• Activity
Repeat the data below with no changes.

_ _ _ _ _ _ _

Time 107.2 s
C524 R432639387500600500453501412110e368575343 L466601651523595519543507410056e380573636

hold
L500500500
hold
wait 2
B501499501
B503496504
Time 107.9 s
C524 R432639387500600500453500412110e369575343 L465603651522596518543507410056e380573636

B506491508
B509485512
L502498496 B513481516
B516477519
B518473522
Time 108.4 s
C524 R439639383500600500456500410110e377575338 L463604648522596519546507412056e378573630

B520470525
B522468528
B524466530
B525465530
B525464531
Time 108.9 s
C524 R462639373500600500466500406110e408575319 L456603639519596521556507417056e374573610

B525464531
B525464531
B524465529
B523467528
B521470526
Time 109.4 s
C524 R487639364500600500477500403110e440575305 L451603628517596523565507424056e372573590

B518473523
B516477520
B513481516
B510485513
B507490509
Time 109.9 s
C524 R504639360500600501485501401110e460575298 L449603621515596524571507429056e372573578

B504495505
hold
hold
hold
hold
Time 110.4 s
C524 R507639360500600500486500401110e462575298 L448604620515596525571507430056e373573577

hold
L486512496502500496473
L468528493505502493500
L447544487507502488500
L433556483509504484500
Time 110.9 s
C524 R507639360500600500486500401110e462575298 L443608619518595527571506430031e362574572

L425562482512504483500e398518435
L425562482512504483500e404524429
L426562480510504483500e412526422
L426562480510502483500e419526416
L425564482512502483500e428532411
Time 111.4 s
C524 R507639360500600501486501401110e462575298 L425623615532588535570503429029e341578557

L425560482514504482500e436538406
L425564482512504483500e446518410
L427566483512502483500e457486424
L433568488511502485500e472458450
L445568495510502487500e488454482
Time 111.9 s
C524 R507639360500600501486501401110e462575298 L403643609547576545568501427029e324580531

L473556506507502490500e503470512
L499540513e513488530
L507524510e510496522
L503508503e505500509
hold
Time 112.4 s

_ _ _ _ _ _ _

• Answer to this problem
Time 107.2 s
C524 R432639387500600500453501412110e368575343 L466601651523595519543507410056e380573636

hold
L500500500
hold
wait 2
B501499501
B503496504
Time 107.9 s
C524 R432639387500600500453500412110e369575343 L465603651522596518543507410056e380573636

B506491508
B509485512
L502498496 B513481516
B516477519
B518473522
Time 108.4 s
C524 R439639383500600500456500410110e377575338 L463604648522596519546507412056e378573630

B520470525
B522468528
B524466530
B525465530
B525464531
Time 108.9 s
C524 R462639373500600500466500406110e408575319 L456603639519596521556507417056e374573610

B525464531
B525464531
B524465529
B523467528
B521470526
Time 109.4 s
C524 R487639364500600500477500403110e440575305 L451603628517596523565507424056e372573590

B518473523
B516477520
B513481516
B510485513
B507490509
Time 109.9 s
C524 R504639360500600501485501401110e460575298 L449603621515596524571507429056e372573578

B504495505
hold
hold
hold
hold
Time 110.4 s
C524 R507639360500600500486500401110e462575298 L448604620515596525571507430056e373573577

hold
L486512496502500496473
L468528493505502493500
L447544487507502488500
L433556483509504484500
Time 110.9 s
C524 R507639360500600500486500401110e462575298 L443608619518595527571506430031e362574572

L425562482512504483500e398518435
L425562482512504483500e404524429
L426562480510504483500e412526422
L426562480510502483500e419526416
L425564482512502483500e428532411
Time 111.4 s
C524 R507639360500600501486501401110e462575298 L425623615532588535570503429029e341578557

L425560482514504482500e436538406
L425564482512504483500e446518410
L427566483512502483500e457486424
L433568488511502485500e472458450
L445568495510502487500e488454482
Time 111.9 s
C524 R507639360500600501486501401110e462575298 L403643609547576545568501427029e324580531

L473556506507502490500e503470512
L499540513e513488530
L507524510e510496522
L503508503e505500509
hold
Time 112.4 s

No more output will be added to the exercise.